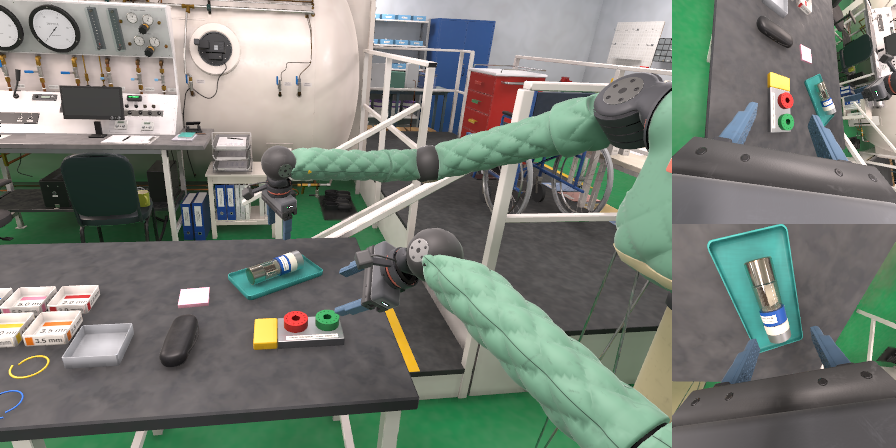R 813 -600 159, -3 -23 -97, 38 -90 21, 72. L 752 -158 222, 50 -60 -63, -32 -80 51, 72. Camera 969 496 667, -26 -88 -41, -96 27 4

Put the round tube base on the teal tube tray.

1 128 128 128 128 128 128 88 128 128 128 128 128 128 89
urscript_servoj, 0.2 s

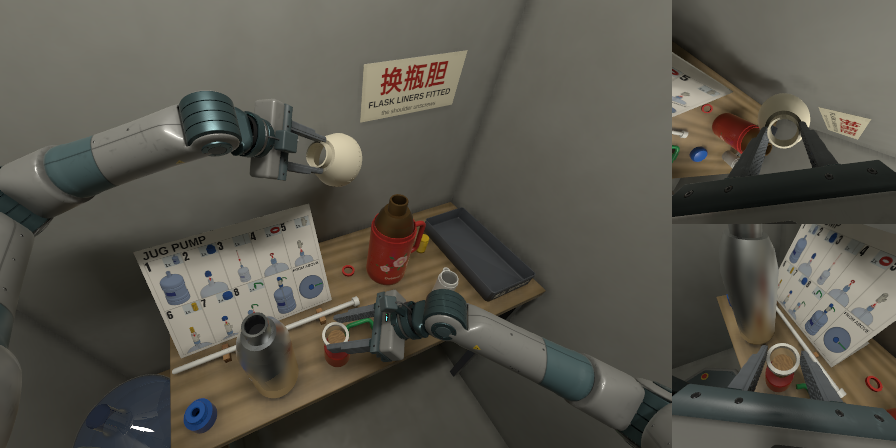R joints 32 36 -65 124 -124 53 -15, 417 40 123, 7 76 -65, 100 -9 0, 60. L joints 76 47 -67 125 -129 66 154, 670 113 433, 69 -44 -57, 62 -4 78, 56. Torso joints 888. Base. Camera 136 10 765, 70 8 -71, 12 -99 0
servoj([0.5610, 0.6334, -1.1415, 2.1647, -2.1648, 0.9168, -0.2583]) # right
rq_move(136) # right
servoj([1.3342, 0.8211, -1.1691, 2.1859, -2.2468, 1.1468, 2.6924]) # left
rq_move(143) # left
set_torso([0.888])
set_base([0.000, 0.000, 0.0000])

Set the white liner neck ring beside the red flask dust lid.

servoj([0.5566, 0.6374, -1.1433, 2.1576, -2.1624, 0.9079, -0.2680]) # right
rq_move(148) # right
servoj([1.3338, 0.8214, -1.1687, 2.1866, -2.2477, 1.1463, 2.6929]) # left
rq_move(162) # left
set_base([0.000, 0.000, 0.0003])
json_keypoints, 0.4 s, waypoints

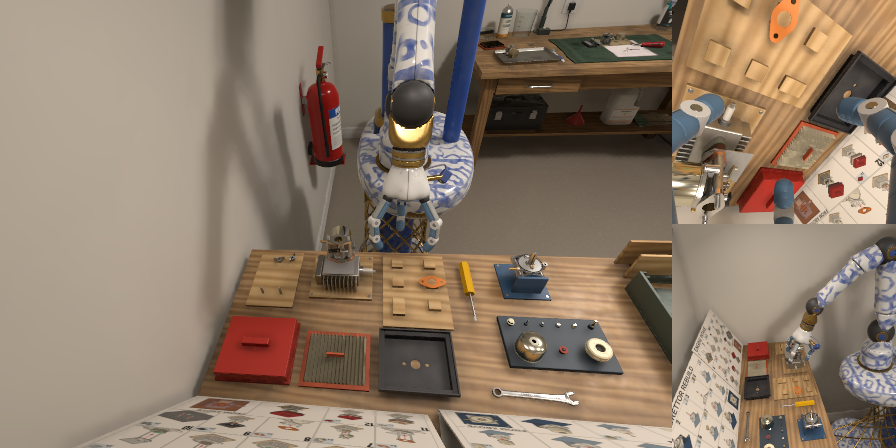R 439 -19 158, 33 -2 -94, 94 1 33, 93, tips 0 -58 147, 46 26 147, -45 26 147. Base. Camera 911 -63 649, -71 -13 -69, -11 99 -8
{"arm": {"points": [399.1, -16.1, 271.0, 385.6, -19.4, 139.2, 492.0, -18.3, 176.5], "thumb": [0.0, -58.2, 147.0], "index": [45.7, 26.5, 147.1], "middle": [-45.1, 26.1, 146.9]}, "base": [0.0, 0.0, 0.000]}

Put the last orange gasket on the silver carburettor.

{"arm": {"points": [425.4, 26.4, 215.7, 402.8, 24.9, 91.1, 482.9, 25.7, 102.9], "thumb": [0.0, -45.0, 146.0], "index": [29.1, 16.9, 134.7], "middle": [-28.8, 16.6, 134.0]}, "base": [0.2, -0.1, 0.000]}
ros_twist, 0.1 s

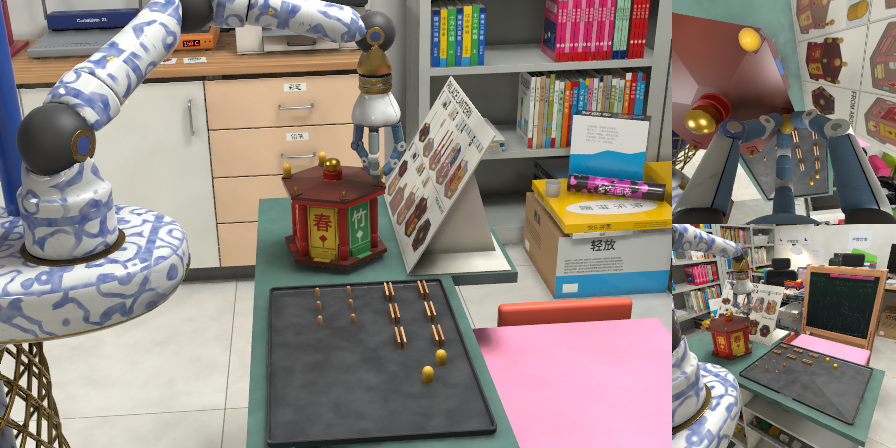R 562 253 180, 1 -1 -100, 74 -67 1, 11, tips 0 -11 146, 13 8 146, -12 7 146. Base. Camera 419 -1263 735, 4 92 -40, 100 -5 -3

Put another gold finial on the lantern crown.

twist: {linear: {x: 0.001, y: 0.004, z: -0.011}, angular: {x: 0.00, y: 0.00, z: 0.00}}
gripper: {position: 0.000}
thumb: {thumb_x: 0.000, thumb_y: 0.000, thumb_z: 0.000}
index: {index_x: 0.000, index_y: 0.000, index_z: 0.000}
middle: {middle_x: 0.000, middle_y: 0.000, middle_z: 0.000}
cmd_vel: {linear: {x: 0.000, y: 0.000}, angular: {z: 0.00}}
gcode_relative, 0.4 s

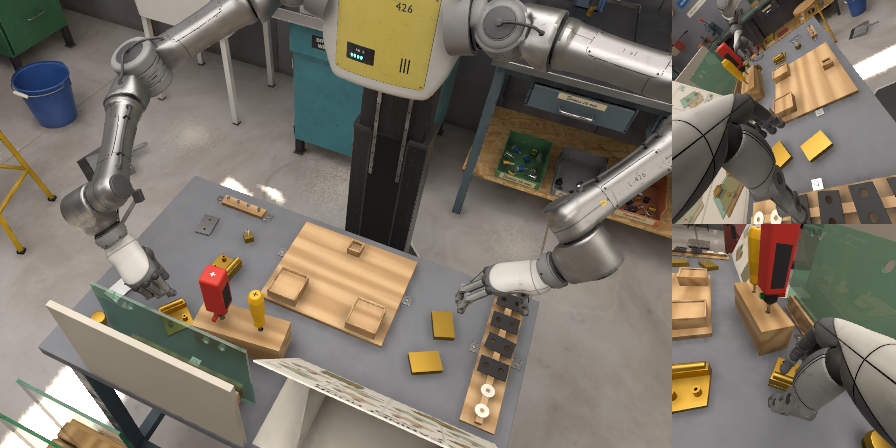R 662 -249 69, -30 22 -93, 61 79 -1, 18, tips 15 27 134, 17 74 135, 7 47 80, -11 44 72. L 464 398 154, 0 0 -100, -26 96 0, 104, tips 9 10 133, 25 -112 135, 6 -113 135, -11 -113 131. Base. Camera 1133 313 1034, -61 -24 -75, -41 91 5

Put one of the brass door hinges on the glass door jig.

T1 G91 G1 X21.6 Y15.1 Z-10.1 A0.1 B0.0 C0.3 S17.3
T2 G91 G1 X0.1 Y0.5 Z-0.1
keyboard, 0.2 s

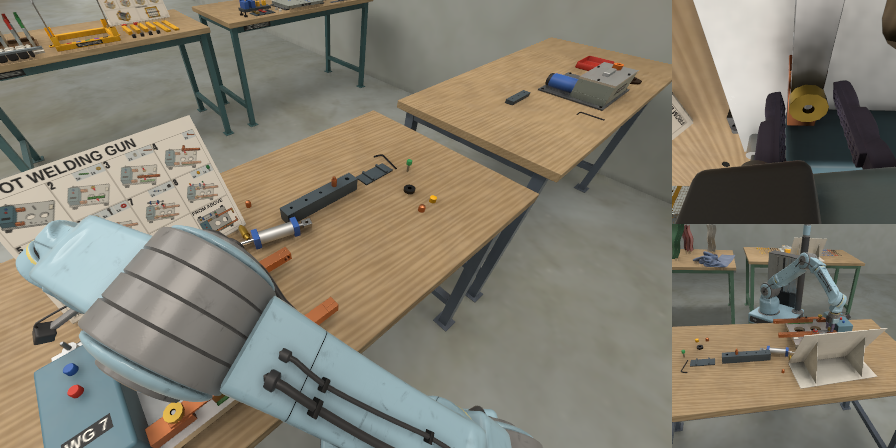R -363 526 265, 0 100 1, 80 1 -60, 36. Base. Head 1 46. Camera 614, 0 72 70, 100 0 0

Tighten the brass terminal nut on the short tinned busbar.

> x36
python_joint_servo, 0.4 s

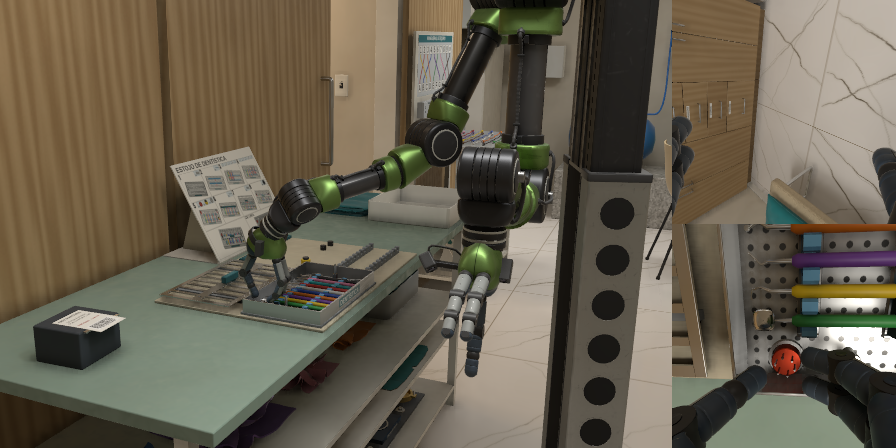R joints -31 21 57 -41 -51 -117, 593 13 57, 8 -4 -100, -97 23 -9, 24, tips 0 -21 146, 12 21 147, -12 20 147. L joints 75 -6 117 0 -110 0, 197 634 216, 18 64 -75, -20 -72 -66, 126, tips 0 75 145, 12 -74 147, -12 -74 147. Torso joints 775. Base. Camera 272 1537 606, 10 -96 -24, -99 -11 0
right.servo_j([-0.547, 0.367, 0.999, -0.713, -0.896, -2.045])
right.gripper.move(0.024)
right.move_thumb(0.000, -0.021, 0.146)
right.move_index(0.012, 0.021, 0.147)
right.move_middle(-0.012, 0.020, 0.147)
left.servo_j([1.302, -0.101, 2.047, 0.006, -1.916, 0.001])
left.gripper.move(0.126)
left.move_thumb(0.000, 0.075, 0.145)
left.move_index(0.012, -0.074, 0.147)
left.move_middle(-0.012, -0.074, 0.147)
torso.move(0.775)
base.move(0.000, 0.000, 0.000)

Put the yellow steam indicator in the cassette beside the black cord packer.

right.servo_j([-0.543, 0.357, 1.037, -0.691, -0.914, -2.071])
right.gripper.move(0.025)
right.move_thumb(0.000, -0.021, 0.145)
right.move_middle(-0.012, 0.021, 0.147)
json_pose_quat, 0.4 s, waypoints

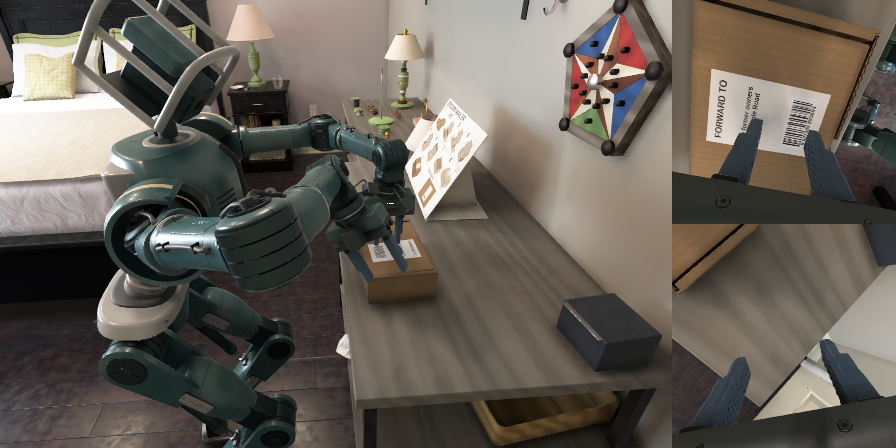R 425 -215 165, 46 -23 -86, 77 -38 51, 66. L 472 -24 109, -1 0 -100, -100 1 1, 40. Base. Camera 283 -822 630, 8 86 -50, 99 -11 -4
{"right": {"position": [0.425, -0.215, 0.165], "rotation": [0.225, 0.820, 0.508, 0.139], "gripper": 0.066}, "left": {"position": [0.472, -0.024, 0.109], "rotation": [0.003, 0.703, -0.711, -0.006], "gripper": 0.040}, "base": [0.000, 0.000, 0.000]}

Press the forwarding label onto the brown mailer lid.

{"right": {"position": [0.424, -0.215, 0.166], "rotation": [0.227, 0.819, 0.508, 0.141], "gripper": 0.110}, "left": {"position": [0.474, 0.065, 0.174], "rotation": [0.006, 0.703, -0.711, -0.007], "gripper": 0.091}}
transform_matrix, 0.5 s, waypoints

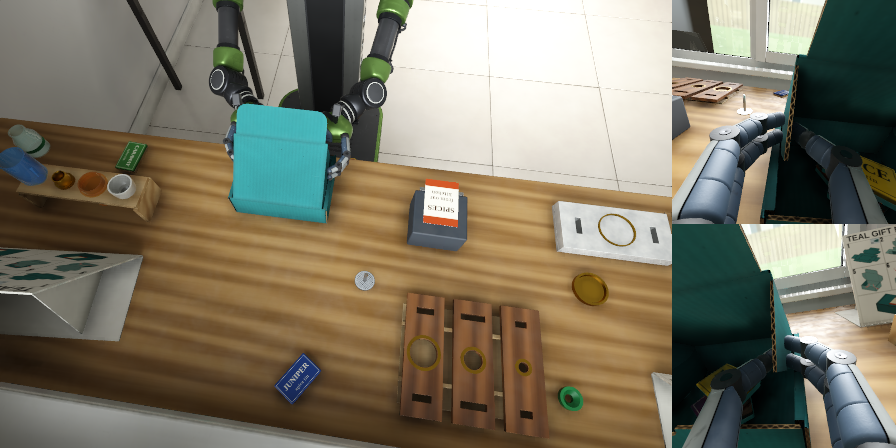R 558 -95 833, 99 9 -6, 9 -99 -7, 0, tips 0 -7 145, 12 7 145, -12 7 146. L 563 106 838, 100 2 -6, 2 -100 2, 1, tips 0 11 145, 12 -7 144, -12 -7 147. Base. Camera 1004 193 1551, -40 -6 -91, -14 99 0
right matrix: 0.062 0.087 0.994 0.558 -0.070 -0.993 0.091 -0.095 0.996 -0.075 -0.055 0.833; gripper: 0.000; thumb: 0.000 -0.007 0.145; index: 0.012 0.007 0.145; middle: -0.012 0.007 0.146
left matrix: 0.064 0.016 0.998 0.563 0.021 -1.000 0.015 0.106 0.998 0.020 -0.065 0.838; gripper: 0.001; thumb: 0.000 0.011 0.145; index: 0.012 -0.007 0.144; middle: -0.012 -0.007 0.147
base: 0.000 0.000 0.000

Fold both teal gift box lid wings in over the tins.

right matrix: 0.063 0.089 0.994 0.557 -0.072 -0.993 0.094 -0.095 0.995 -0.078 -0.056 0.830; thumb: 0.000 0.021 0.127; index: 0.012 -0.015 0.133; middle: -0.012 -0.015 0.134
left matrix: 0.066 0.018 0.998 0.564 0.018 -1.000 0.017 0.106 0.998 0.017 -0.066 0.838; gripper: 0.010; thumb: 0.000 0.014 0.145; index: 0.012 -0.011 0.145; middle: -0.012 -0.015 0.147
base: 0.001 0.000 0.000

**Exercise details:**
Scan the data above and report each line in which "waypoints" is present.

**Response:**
json_keypoints, 0.4 s, waypoints
json_pose_quat, 0.4 s, waypoints
transform_matrix, 0.5 s, waypoints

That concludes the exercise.